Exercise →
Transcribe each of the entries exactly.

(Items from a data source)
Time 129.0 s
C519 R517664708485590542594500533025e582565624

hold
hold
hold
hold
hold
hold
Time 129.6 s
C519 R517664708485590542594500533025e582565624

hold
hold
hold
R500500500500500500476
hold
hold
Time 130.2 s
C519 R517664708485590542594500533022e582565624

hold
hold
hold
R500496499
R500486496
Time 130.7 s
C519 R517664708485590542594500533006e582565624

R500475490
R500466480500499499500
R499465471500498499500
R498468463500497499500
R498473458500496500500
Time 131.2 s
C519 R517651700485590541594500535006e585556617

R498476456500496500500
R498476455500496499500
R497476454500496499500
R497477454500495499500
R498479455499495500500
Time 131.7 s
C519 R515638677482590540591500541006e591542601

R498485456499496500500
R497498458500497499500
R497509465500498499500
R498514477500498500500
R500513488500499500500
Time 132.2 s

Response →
Time 129.0 s
C519 R517664708485590542594500533025e582565624

hold
hold
hold
hold
hold
hold
Time 129.6 s
C519 R517664708485590542594500533025e582565624

hold
hold
hold
R500500500500500500476
hold
hold
Time 130.2 s
C519 R517664708485590542594500533022e582565624

hold
hold
hold
R500496499
R500486496
Time 130.7 s
C519 R517664708485590542594500533006e582565624

R500475490
R500466480500499499500
R499465471500498499500
R498468463500497499500
R498473458500496500500
Time 131.2 s
C519 R517651700485590541594500535006e585556617

R498476456500496500500
R498476455500496499500
R497476454500496499500
R497477454500495499500
R498479455499495500500
Time 131.7 s
C519 R515638677482590540591500541006e591542601

R498485456499496500500
R497498458500497499500
R497509465500498499500
R498514477500498500500
R500513488500499500500
Time 132.2 s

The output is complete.